Pentecost seeks to create a community of exceptionally gifted people wherein each member is brilliant in her or his own way, a community that turns out to be balanced and well put together. We need not fear the gifts of the Spirit, if we are united in prayer and in shared ambitions. We must only remember that our finest gifts can turn against us and become our worst sins, if we do not seek a strong bond of peace with all our neighbours.

The gifts are not reliable signs of a Spirit-led life. Gifts or talents are distributed among God’s people for building the body of Christ, the Church. This is done in divine sovereignty, not based on the merits of the individual concerned. 

On the other hand, spirit-filled (spirit-controlled) life is one of consistent worship of God, joyful fellowship with fellow-believers, thankfulness to God for everything and submission to each other in the community of believers (Eph. 5:18-21). Such life will be recognized by the fruit of the spirit: love, joy, peace, patience, kindness, goodness, faithfulness, gentleness and self-control (Gal. 5:22-23).

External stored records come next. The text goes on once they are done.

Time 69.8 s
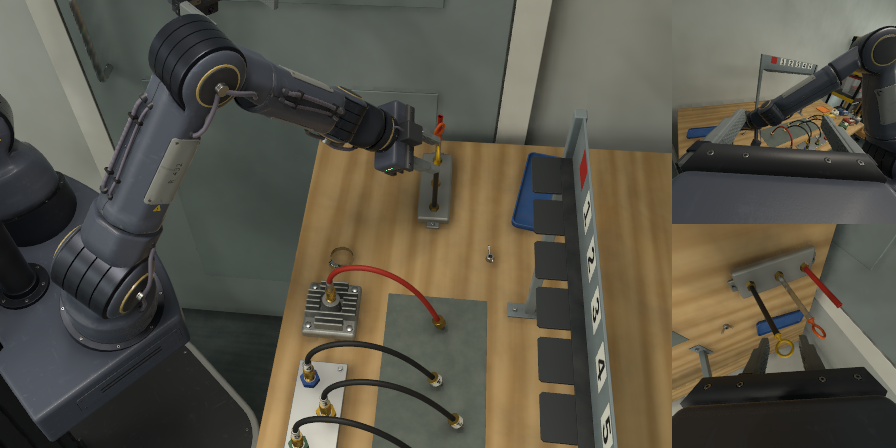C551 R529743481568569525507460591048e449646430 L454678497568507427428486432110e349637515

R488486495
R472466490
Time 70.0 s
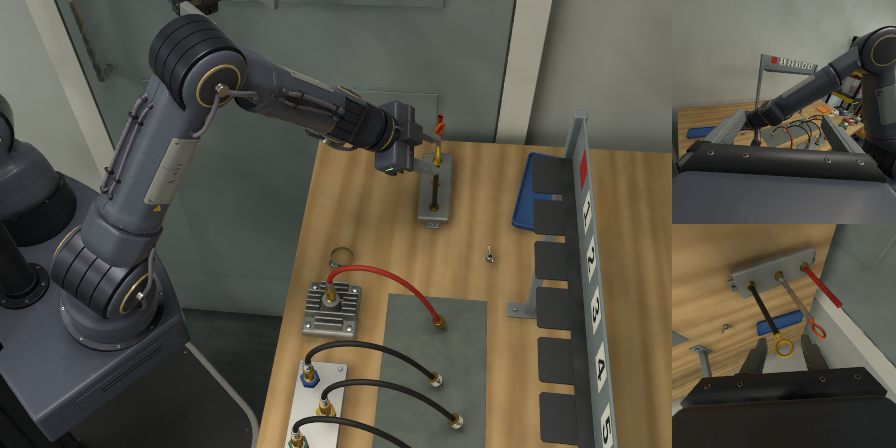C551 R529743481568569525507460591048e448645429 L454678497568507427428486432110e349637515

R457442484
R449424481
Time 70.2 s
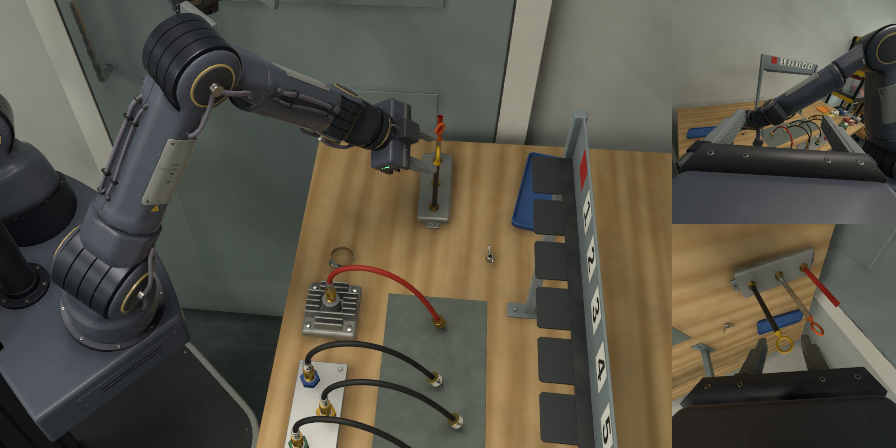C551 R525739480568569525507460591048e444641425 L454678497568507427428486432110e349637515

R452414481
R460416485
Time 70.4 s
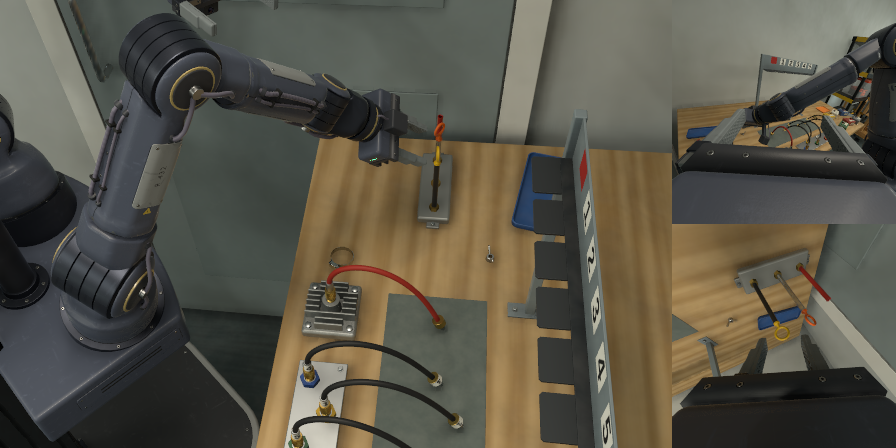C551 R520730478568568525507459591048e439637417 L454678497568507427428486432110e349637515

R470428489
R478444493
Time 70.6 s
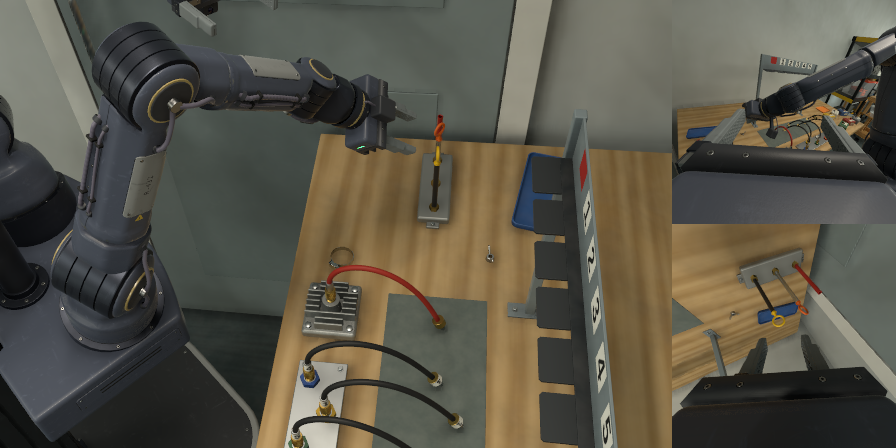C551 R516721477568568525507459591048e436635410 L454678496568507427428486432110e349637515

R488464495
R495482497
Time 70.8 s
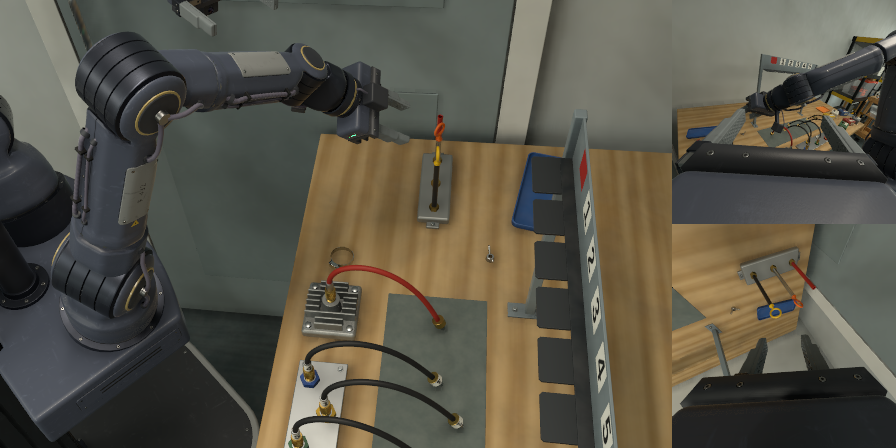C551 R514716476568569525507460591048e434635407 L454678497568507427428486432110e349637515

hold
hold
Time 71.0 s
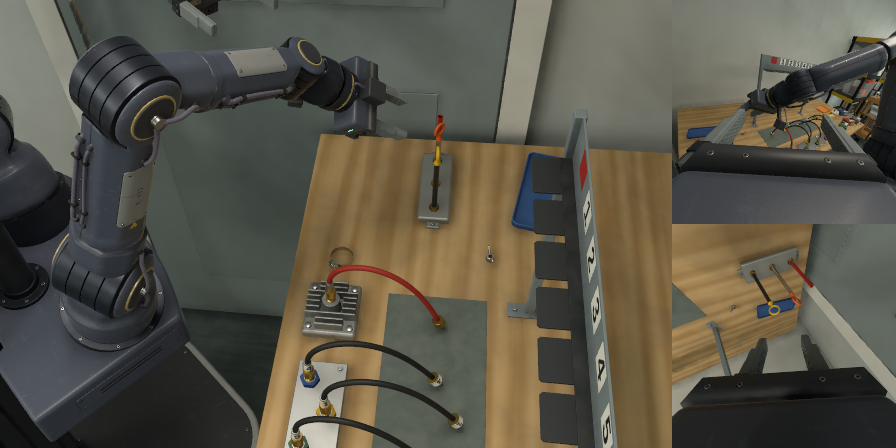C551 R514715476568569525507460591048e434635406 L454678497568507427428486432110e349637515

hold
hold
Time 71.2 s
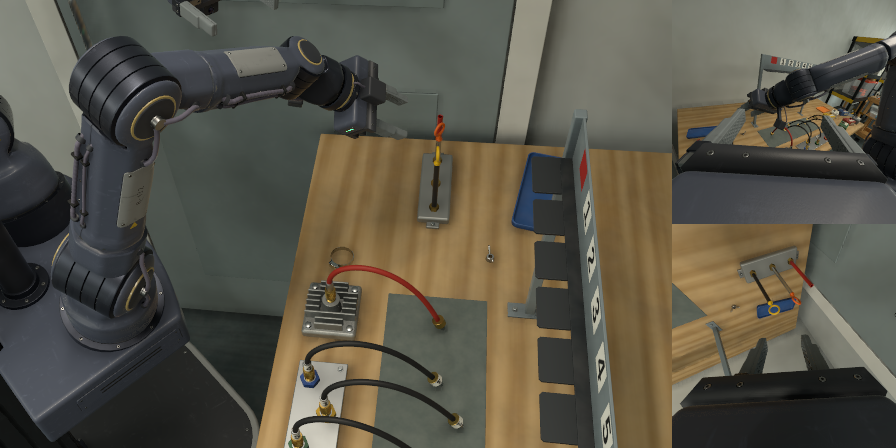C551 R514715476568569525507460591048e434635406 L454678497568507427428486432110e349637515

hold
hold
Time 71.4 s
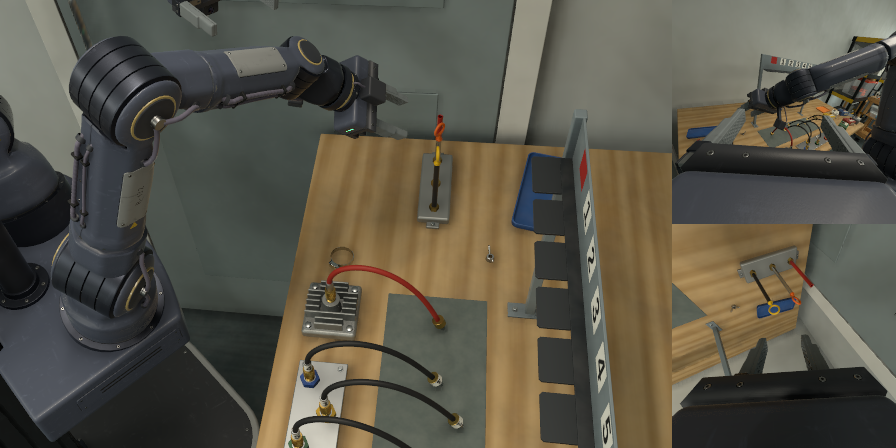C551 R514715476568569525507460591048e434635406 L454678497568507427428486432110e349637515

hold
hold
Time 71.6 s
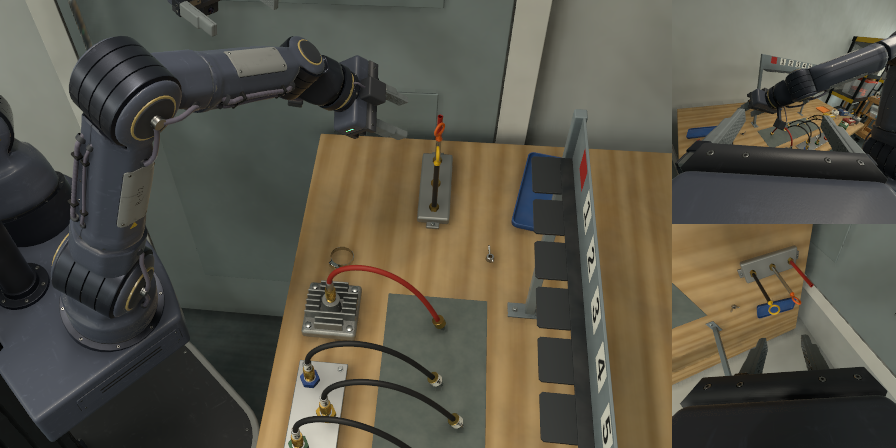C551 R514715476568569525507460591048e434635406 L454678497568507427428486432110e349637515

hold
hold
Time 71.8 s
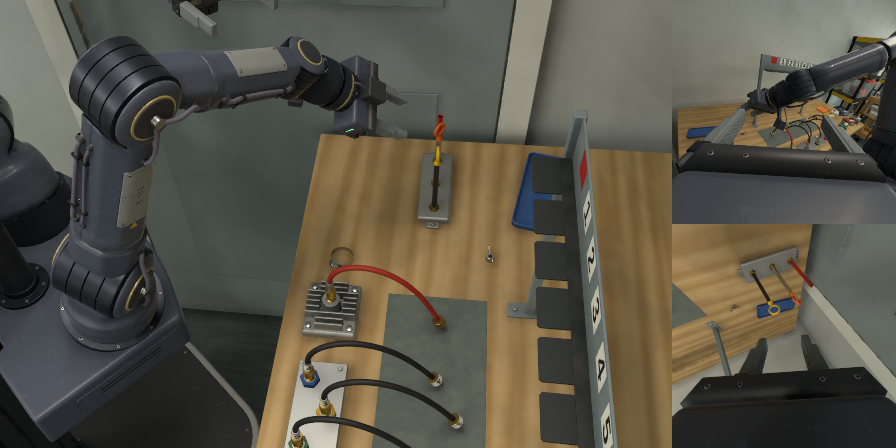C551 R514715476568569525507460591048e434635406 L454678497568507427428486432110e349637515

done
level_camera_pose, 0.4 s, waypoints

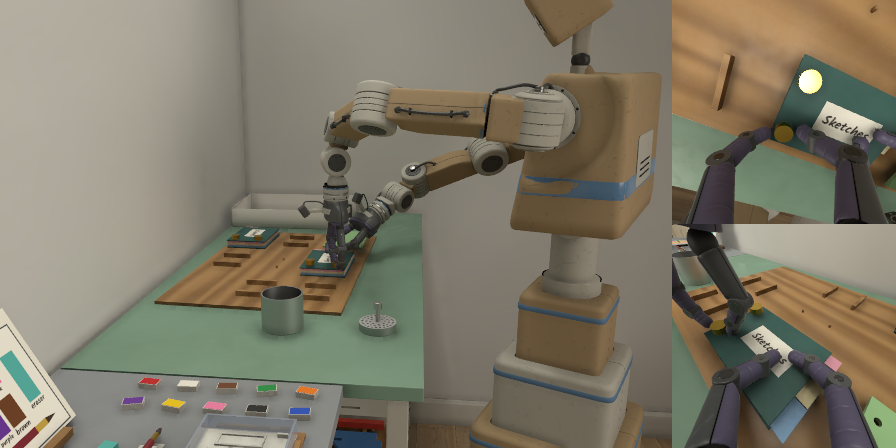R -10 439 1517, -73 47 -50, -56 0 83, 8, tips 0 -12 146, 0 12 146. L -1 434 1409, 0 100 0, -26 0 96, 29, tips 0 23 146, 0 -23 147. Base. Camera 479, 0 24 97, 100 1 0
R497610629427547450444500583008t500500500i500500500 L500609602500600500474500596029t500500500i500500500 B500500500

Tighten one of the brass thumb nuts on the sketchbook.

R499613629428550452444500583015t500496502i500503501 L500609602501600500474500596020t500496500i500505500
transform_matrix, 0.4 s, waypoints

How can we cooperate with the Spirit in his transforming mission in the world, without earnestly listening to what the Spirit is saying and doing in our midst? This is where prayer and our collective discernment become imperatives. Prayer can be an exposure to the Spirit in our own depths – a Spirit who intends to subvert the inner structures that are too narrow and badly built. Then we shall stop our search for spectacular spiritual ‘experiences’, and learn to experience the power of the Spirit in our ordinary circumstances and surroundings. We will not run away from the hard and darker aspects of human life. Rather we will find the spirit at work there.

Come Holy Spirit, the subversive and transforming Lord, renew us and your creation. Amen.